Editors: An excellent 1989 color photograph of G. Ledyard Stebbins at Stebbins Cold Canyon Reserve is available.
University of California, Davis, professor G. Ledyard Stebbins, so brilliant that his theories on plant evolution established the discipline, yet so chronically absorbed in his thoughts that he once drove 120 miles without noticing a dead rattlesnake on the hood of his car, died Wednesday at his Davis home. He was 94.
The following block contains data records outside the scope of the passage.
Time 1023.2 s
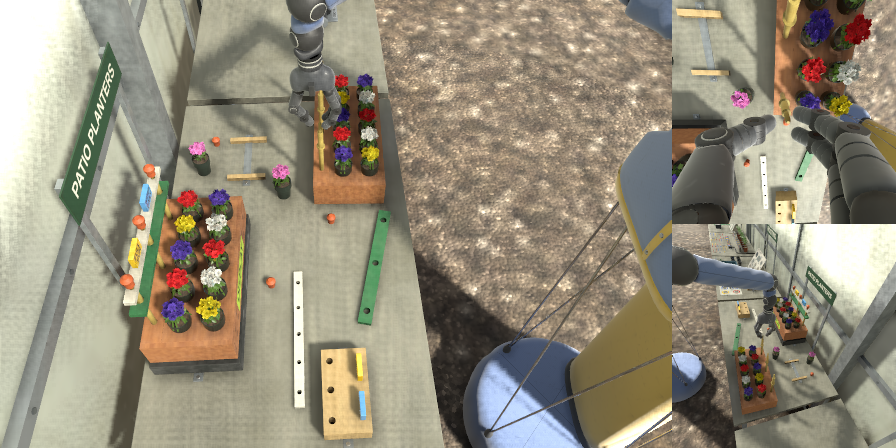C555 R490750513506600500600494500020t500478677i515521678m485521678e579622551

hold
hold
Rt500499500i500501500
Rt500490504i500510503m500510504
"There's no doubt whatsoever that UC Davis' fame in the general field of genetics and evolutionary biology rests squarely on the shoulders of Ledyard Stebbins," said UC Davis Chancellor Larry Vanderhoef. "He has long been recognized internationally as a major leader and pioneer in the biological sciences. His passing will be mourned by his many friends and colleagues here and around the world."
"He was certainly the world's leading expert on plant evolution," said Francisco Ayala, Bren Professor of Ecology at UC Irvine and Stebbins' longtime friend and professional colleague.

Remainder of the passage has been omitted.